Надменная усмешка выдавливалась на губах его.
— Этакую-то муку нести! Да ведь целую жизнь, целую жизнь.
— Привыкну. — проговорил он угрюмо и вдумчиво. — Слушай, — начал он через минуту, — полно плакать, пора о деле: я пришел тебе сказать, что меня теперь ищут, ловят.
— Ах! — вскрикнула Соня испуганно.
— Ну, что же ты вскрикнула! Сама желаешь, чтоб я в каторгу пошел, а теперь испугалась? Только вот что: я им не дамся. Я еще с ними поборюсь, и ничего не сделают. Нет у них настоящих улик. Вчера я был в большой опасности и думал, что уж погиб; сегодня же дело поправилось. Все улики их о двух концах, то есть их обвинения я в свою же пользу могу обратить, понимаешь? и обращу; потому я теперь научился. Но в острог меня посадят наверно. Если бы не один случай, то, может, и сегодня бы посадили, наверно, даже, может, еще и посадят сегодня. Только это ничего, Соня: посижу, да и выпустят. потому нет у них ни одного настоящего доказательства и не будет, слово даю. А с тем, что у них есть, нельзя упечь человека. Ну, довольно. Я только, чтобы ты знала. С сестрой и с матерью я постараюсь как-нибудь так сделать, чтоб их разуверить и не испугать. Сестра теперь, впрочем, кажется, обеспечена. стало быть, и мать. Ну, вот и всё. Будь, впрочем, осторожна. Будешь ко мне в острог ходить, когда я буду сидеть?
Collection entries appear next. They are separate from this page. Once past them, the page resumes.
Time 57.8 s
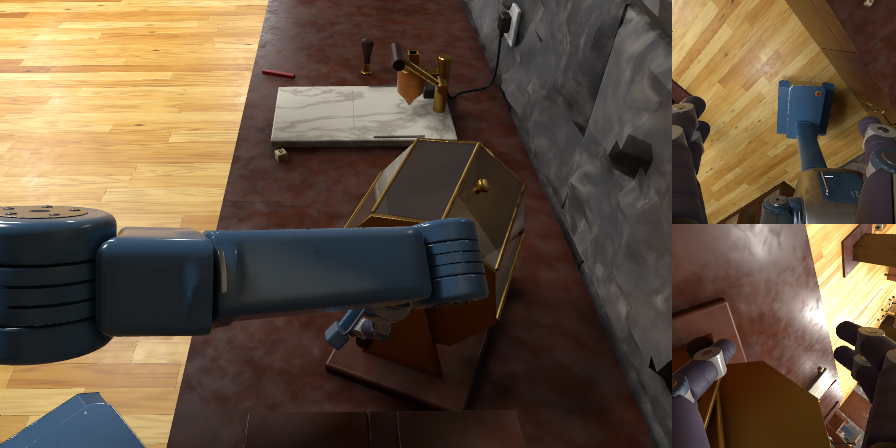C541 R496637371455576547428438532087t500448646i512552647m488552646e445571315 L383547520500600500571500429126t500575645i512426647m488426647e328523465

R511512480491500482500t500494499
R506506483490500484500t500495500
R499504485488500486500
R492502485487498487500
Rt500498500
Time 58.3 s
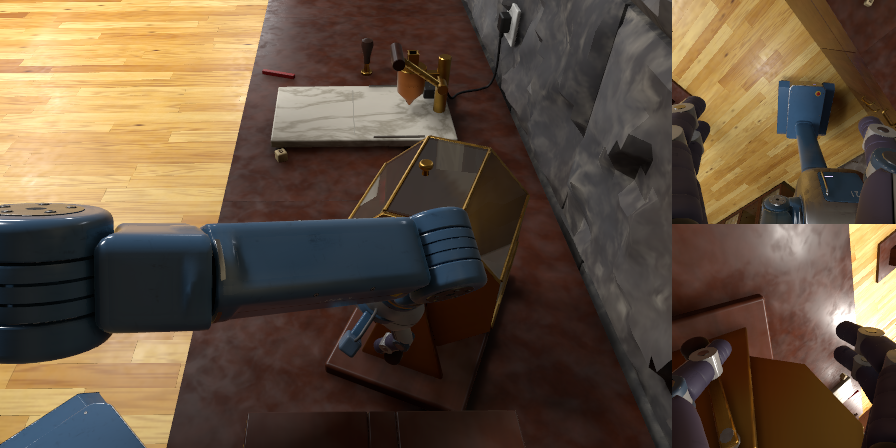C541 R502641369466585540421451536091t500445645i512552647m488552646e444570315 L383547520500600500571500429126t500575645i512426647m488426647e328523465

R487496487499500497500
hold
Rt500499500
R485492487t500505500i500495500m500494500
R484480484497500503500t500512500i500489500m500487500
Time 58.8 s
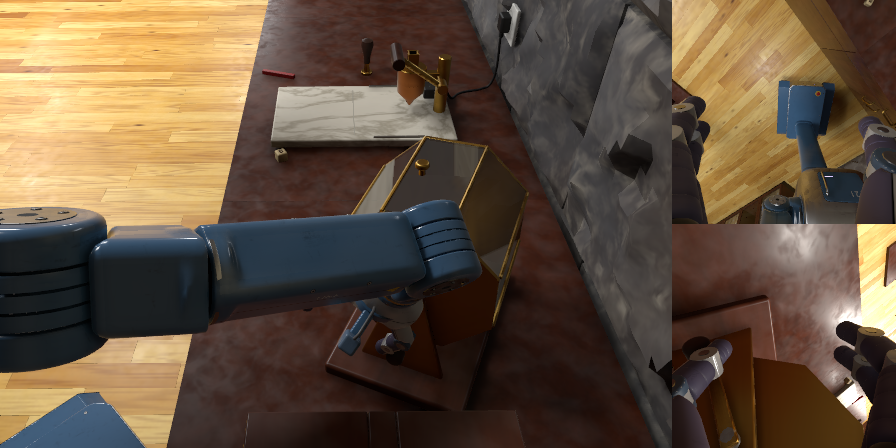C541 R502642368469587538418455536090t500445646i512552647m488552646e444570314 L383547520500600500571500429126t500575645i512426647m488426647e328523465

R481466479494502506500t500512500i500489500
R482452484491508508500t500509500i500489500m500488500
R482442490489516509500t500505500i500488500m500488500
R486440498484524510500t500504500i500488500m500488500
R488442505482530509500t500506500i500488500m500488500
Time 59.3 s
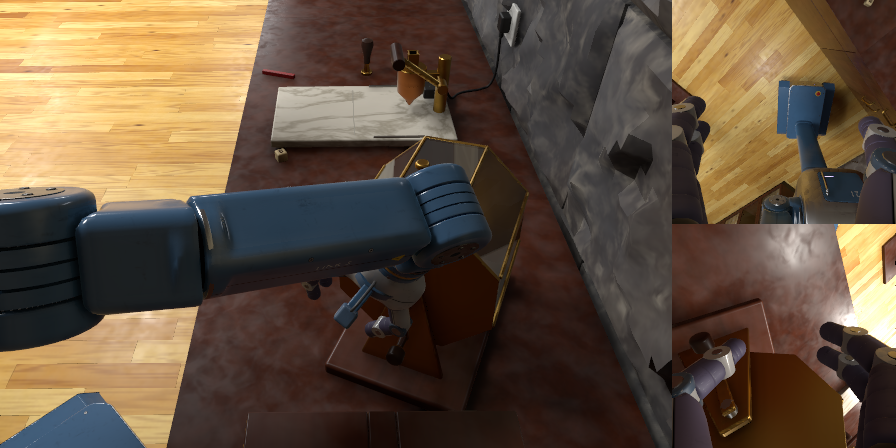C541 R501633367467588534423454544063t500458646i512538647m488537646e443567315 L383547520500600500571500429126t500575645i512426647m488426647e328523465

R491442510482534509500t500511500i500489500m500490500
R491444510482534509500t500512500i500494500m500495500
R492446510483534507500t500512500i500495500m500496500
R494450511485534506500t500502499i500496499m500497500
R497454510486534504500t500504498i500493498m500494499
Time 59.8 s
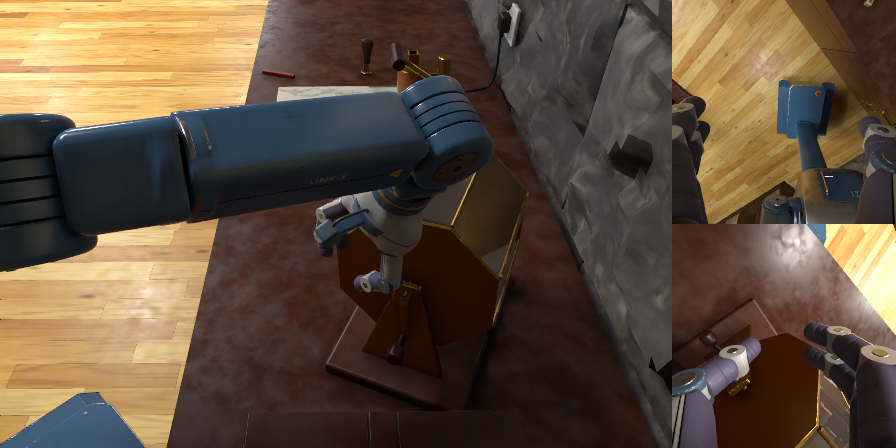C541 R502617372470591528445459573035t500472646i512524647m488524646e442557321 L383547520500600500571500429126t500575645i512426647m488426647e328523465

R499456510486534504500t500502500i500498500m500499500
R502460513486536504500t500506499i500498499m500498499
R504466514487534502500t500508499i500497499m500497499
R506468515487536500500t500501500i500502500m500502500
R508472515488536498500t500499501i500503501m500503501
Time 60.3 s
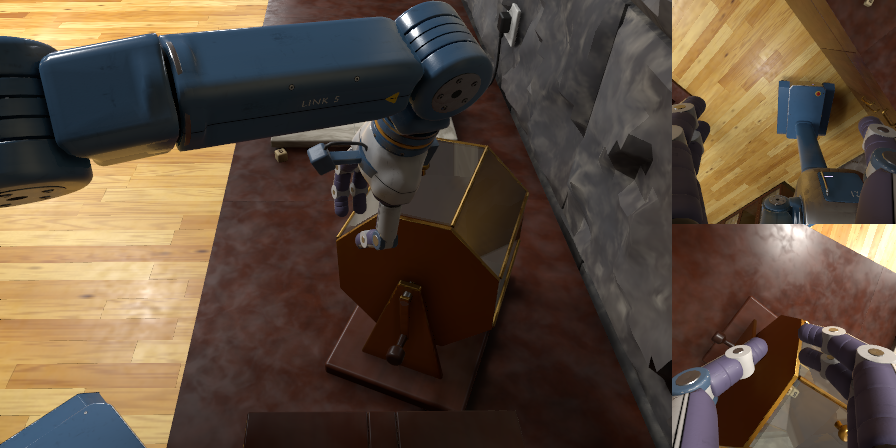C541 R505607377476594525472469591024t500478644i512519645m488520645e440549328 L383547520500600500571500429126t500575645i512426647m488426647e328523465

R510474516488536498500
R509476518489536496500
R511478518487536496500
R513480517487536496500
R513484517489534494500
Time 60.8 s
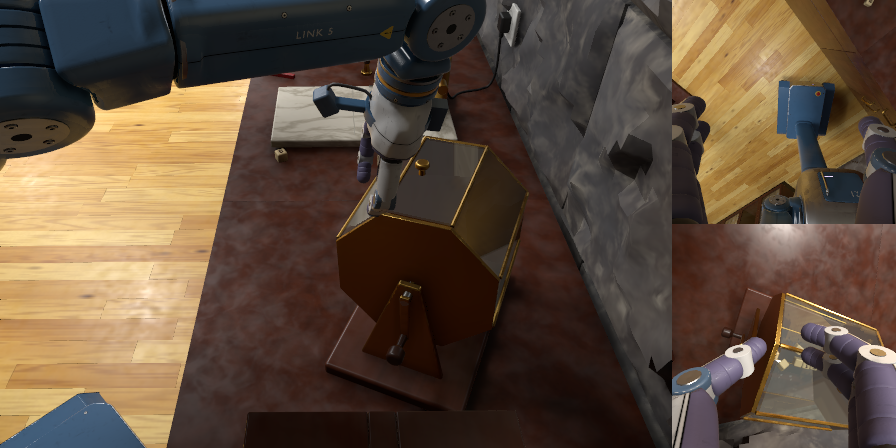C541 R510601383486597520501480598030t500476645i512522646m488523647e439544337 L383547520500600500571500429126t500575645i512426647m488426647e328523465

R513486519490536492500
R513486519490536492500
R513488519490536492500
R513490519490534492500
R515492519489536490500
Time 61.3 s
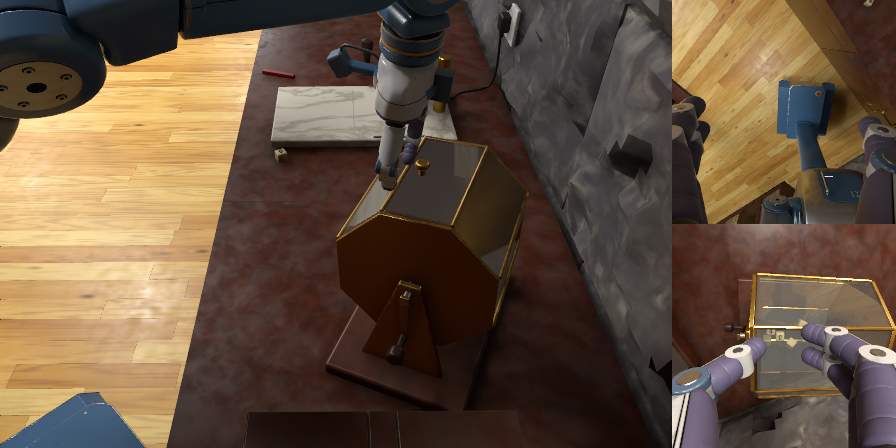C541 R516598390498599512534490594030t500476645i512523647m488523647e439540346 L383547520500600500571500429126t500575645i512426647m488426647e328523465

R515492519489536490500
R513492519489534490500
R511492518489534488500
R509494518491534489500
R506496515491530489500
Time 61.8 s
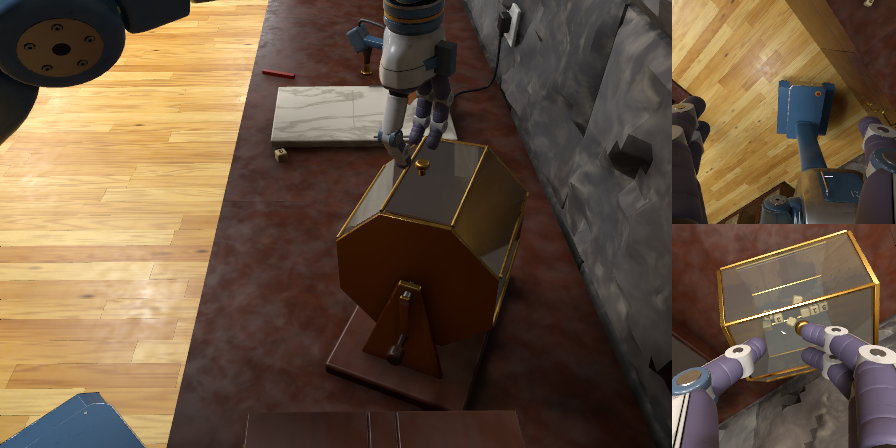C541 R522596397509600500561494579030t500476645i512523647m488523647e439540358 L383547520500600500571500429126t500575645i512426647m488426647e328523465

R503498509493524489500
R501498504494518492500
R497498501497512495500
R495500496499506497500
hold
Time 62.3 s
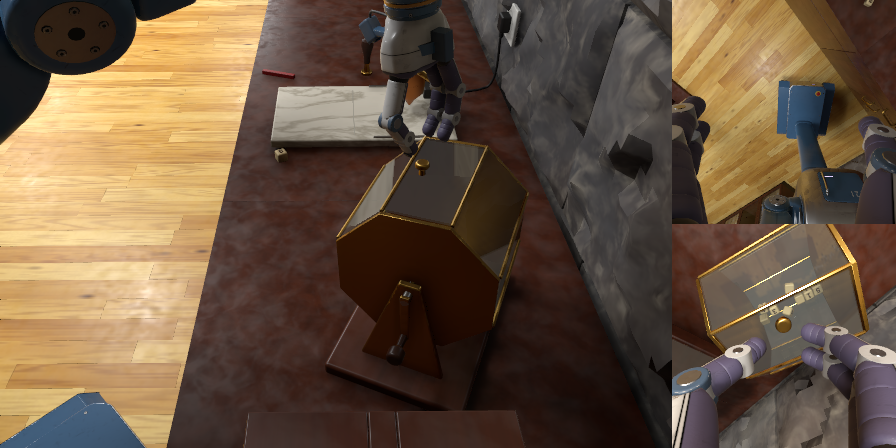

Оба сидели рядом, грустные и убитые, как бы после бури выброшенные на пустой берег одни. Он смотрел на Соню и чувствовал, как много на нем было ее любви, и странно, ему стало вдруг тяжело и больно, что его так любят. Да, это было странное и ужасное ощущение! Идя к Соне, он чувствовал, что в ней вся его надежда и весь исход; он думал сложить хоть часть своих мук, и вдруг, теперь, когда всё сердце ее обратилось к нему, он вдруг почувствовал и сознал, что он стал беспримерно несчастнее, чем был прежде.
— Соня, — сказал он, — уж лучше не ходи ко мне, когда я буду в остроге сидеть.
Соня не ответила, она плакала. Прошло несколько минут.
— Есть на тебе крест? — вдруг неожиданно спросила она, точно вдруг вспомнила.
Он сначала не понял вопроса.
— Нет, ведь нет? На, возьми вот этот, кипарисный. У меня другой остался, медный, Лизаветин. Мы с Лизаветой крестами поменялись, она мне свой крест, а я ей свой образок дала. Я теперь Лизаветин стану носить, а этот тебе. Возьми. ведь мой! Ведь мой! — упрашивала она. — Вместе ведь страдать пойдем, вместе и крест понесем.
— Дай! — сказал Раскольников. Ему не хотелось ее огорчить. Но он тотчас же отдернул протянутую за крестом руку.
— Не теперь, Соня. Лучше потом, — прибавил он, чтоб ее успокоить.
— Да, да, лучше, лучше, — подхватила она с увлечением, — как пойдешь на страдание, тогда и наденешь. Придешь ко мне, я надену на тебя, помолимся и пойдем.
В это мгновение кто-то три раза стукнул в дверь.
— Софья Семеновна, можно к вам? — послышался чей-то очень знакомый вежливый голос.
Соня бросилась к дверям в испуге. Белокурая физиономия господина Лебезятникова заглянула в комнату.